Many readers of the best selling – yet awfully written! – Da Vinci Code got intrigued by the figure of Leonardo da Vinci and would love to know all they can about this true Renaissance man. What many have discovered is that even a superficial view of Leonardo's works and ideas would bear results nothing short of amazing.

Many liberal-minded researchers have credited Leonardo with everything, from creating the Shroud of Turin, to being a Grand Master of the Priory of Sion. Also for this reason, it becomes difficult to separate what we really know of Leonardo, from the ever-growing legend regarding him.  Regardless of your opinion on Dan Brown's novel or your belief in the conspiracies described in it,  there is always more to reveal when looking at the life and artwork of Leonardo.

 

The Vitruvian Man by Leonardo da Vinci. Ph. wikimedia/Viatour Luc

 

Leonardo da Vinci: Homosexuality

 

Sources left us plenty to suggest that Leonardo was gay: we know he was anonymously charged with sodomy with an apprentice of Verrocchio. These charges were dropped on two occasions, but doubts surrounding it his sexuality remained, as demosntrated by the fact he was under the strict control of the Ufficiali di Notte - Florence's Night Officers – until he left the city.

There is even more evidence within Leonardo's surviving codices and sketch-books, in the form of erotic drawings. Leonardo's young apprentice Salaino or Salai, known as "little devil," is the subject of several of these erotic drawings and may be partly responsible for the mysteries surrounding Leonardo's sexuality

 

The fact that no record of Leonardo having a relationship with a woman has ever surfaced only strengthens the argument.

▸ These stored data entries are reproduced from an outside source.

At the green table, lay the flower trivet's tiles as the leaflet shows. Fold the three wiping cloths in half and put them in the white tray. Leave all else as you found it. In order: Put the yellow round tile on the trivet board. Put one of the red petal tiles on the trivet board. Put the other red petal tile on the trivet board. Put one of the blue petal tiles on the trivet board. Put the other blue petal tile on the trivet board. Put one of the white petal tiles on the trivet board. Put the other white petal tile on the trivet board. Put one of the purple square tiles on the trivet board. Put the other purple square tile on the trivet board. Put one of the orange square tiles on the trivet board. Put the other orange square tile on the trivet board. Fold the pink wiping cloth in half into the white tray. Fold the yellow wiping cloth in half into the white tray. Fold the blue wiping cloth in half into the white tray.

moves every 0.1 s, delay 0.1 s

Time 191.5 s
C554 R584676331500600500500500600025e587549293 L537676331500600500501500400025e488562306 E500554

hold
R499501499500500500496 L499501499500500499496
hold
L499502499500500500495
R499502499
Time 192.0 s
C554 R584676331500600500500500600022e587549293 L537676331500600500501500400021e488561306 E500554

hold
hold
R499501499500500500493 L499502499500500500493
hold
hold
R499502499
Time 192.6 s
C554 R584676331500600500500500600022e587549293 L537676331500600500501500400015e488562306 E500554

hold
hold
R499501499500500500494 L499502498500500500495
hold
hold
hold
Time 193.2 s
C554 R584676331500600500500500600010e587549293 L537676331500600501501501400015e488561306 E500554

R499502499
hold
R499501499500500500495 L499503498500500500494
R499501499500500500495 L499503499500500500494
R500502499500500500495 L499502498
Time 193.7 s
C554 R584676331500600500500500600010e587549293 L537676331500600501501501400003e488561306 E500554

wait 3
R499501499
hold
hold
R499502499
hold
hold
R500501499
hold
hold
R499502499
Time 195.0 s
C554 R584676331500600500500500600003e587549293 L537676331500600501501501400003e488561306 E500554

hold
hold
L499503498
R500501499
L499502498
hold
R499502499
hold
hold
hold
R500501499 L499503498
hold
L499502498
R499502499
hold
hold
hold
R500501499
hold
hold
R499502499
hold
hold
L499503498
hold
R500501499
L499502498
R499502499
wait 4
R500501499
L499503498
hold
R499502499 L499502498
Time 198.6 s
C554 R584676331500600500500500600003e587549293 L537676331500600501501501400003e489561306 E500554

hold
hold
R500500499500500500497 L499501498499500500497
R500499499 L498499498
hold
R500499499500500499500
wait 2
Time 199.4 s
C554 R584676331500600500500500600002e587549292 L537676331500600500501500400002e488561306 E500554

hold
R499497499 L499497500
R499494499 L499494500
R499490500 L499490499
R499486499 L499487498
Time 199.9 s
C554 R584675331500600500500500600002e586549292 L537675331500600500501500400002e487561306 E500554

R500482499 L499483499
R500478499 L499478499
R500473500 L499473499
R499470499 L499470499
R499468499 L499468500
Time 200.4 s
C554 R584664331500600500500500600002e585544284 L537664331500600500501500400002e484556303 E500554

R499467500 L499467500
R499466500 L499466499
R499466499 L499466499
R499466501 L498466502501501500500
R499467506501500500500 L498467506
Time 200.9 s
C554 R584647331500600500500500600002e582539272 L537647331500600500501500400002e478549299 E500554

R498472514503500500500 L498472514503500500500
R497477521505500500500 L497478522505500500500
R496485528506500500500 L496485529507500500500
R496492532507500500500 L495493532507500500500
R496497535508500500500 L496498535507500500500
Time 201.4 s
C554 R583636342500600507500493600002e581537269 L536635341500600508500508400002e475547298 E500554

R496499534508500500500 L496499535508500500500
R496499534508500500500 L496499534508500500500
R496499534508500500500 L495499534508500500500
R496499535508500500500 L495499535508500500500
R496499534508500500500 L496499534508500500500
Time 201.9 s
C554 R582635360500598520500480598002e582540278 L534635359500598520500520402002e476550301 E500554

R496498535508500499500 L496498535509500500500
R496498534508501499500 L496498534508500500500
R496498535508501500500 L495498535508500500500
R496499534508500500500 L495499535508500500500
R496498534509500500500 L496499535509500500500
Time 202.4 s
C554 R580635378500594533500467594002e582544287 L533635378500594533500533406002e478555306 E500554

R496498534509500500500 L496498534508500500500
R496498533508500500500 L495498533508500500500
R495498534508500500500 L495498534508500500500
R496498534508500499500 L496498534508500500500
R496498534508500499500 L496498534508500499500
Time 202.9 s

However, there is also a theory that Leonardo was actually celibate and may have died a virgin. This conclusion is based upon several writings in which Leonardo alludes to sex being a waste of his time and talent. Unless a new source of information on Leonardo comes to light, his sexual persuasions will continue to be debated.

 

 

Leonardo da Vinci: Mona Lisa's Smile

 

Mona Lisa
La Gioconda, Mona Lisa, by Leonardo da Vinci

 

Before the arrival of the Da Vinci Code, it was mostly the curious smile of Leonardo's Mona Lisa to stir the souls  and debates of art historians. Although Giorgio Vasari, the father of Art History,  gave an explanation for the smile,  people never stopped from wanting to know more. Vasari claimed that, while Leonardo was painting the wife of Francesco del Giocondo, he would entertain Mona Lisa by hiring "singers, musicians or jesters to keep her full of merriment and chase away the melancholy that painters usually give to portraits". If this anecdote is true, then perhaps the smile of Mona Lisa was an attempt on her part to stifle a laugh.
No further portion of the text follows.